No one fears opinions in the West, because they are so meaningless, and the only thing that could make them meaningful is the power to make them into something more substancial. No person needs to be too smart to figure out better than all others what they want, and what is in their best interest. If people had to suffer the consequences of their own opinion, they would be more careful what they say. They know they can speak and even act irresponsibly at time, and why not, since it is all they have to show their freedom, and individuality. But it is meaningless. It is like some one at a funeral saying they wish it was them. I knew a guy once who pulled a 38 on a guy for saying just that, when he had contributed to the death of the man's niece. He changed his mind once the opportunity was at hand. If your words don't count you can talk all you like.
 
jgweed
 
Reply Thu 11 Sep, 2008 05:58 pm
@Fido,
There seems to be an extension of the political and legal principles of democracy into cultural areas as well. One does not have to go afar---even within this forum---to read arguments that great art is determined by a show of hands---dirty and untutored to be sure---that sees Beethoven's late quartets held in the same esteem as some Beetle's ditty.

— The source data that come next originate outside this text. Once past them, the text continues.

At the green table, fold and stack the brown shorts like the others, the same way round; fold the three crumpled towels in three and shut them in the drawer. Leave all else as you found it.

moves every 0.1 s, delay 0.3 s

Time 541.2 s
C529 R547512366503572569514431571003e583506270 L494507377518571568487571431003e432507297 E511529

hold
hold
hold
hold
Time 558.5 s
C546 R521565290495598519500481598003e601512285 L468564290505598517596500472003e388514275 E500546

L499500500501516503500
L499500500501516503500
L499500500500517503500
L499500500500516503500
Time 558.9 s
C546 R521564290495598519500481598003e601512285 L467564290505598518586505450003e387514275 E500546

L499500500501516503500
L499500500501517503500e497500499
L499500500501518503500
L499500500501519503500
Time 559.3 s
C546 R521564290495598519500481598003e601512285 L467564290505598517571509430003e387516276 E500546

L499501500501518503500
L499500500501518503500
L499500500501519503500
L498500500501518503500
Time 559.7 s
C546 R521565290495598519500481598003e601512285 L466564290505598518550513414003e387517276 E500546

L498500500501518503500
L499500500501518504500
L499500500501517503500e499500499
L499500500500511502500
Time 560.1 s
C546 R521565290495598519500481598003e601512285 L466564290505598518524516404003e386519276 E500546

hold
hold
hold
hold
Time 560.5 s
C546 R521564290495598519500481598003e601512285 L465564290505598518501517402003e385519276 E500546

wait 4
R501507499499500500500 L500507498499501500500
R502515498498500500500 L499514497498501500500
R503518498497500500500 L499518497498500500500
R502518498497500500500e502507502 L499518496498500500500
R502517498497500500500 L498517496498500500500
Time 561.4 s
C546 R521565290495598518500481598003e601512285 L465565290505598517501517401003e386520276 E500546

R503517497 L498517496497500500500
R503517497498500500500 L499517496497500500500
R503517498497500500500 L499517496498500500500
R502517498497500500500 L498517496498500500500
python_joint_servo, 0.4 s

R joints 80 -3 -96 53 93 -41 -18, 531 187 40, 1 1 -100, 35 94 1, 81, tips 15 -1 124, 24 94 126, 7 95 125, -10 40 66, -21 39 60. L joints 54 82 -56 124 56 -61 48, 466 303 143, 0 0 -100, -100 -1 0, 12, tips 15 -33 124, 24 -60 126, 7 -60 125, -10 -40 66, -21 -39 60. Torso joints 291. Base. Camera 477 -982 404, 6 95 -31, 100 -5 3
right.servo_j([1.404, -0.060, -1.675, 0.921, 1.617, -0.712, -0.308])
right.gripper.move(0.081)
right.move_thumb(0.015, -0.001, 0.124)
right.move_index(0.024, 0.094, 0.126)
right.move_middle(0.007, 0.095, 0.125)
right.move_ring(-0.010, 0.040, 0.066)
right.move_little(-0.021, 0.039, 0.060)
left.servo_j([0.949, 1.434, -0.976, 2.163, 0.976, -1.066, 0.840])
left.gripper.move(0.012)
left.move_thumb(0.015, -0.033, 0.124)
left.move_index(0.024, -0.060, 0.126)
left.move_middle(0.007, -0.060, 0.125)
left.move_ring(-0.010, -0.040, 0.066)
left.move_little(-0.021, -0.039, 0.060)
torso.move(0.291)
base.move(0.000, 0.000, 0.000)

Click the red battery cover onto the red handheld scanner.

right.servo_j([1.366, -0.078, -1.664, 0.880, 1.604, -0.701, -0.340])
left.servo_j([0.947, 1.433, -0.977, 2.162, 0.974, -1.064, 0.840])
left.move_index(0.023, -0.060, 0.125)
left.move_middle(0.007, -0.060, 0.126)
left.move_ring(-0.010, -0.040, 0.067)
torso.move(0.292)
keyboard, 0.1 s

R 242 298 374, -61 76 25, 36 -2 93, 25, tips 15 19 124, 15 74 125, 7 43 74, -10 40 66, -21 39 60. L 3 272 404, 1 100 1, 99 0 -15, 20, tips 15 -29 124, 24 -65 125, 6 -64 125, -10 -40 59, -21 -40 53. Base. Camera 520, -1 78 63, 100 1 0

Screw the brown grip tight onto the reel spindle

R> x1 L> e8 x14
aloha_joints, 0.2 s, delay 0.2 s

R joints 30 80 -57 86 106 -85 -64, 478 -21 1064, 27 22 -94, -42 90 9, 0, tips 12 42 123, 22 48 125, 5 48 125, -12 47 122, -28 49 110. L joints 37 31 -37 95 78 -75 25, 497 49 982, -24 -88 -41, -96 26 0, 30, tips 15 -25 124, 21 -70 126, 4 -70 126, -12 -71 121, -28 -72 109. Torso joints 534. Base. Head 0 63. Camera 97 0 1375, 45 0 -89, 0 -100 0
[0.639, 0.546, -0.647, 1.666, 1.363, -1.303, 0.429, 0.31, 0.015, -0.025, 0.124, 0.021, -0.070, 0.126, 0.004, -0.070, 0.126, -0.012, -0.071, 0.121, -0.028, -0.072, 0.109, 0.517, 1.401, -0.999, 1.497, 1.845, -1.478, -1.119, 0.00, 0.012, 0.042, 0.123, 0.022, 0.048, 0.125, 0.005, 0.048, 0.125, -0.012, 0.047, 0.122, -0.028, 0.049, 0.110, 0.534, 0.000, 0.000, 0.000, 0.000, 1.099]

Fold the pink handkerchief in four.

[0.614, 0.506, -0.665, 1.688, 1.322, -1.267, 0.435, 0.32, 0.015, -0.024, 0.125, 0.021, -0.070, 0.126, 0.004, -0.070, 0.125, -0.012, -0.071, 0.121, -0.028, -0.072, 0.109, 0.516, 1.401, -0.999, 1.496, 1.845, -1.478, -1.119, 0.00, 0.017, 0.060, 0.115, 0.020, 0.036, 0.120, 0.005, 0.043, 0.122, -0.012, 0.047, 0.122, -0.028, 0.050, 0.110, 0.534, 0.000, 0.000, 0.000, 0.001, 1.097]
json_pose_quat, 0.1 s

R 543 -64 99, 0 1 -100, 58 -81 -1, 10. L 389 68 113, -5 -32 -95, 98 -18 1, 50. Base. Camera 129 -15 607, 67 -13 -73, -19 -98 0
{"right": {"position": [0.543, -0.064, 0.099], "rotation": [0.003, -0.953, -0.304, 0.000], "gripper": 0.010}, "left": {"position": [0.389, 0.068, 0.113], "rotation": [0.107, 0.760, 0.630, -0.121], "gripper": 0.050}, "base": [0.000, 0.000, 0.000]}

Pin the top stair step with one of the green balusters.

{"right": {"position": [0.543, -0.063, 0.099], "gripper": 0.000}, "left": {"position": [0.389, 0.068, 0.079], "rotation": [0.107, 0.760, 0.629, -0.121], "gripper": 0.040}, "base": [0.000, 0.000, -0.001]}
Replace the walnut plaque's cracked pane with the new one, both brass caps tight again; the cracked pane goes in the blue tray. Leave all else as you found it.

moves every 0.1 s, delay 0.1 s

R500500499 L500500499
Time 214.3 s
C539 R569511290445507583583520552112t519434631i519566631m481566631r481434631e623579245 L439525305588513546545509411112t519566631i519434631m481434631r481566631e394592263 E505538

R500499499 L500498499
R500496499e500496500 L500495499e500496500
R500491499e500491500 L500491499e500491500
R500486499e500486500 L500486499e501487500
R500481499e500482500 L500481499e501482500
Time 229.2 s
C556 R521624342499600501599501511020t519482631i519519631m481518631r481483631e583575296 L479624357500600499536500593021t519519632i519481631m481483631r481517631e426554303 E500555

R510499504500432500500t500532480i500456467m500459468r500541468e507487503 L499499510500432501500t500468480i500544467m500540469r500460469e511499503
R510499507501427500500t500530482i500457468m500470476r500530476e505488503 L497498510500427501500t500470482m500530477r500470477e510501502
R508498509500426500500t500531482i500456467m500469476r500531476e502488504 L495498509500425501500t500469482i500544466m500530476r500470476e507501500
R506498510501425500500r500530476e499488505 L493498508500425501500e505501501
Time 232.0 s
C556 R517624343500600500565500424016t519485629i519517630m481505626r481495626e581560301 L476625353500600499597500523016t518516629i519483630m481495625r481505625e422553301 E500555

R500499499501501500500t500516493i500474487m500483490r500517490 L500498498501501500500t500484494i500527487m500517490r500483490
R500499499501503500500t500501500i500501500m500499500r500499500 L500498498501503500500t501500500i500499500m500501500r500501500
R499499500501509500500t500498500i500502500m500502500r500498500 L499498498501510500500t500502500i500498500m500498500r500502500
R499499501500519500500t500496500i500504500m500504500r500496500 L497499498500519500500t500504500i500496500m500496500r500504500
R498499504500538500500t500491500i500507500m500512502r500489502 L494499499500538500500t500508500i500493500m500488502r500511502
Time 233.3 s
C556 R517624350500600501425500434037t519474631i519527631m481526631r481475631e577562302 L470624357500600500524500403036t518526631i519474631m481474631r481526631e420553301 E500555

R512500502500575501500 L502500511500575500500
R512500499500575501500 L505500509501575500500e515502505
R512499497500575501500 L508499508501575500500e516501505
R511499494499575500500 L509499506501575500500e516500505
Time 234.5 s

Others seem to want to argue that everyone who has an opinion (and who doesn't have opinions in today's world), is a philosopher.
For whatever reason, whether out of ressentiment, or a need for easy and painless achievement, the effect of this movement has been a leveling of cultural values.
 
Grimlock
 
Reply Fri 12 Sep, 2008 12:27 pm
@jgweed,
I define intellectuals as people who are devoted to the destruction of old ideas, their own first and foremost.

With that in mind, my intellectuals are neither a peaceful nor a popular lot, and at any rate thoroughly unsuited to the service of society, except in the highest sense, of course. All we can do is prepare the soil; attempting to "cultivate" intellect is a fool's errand, as it is only those who seize the brass ring of their own accord who are worth a damn at the end of the day.
 
Fido
 
Reply Fri 12 Sep, 2008 05:04 pm
@Grimlock,
It is not because ideas are old that they are destroyed, and in fact, they are dropped in the dirt and never picked up when they are found to be wrong, and use less. I trust every mind is like my garage and just as full as it can be; but no one has space, mental, or otherwise, for any junk beyond reclaimation. So, when an idea is proved wrong, a better one is sought or picked up if available. That is what happens, I guess, unless nothing is riding on it, like religion, which counts for nothing, and can keep garbage in plain view to the offense of every rational mind.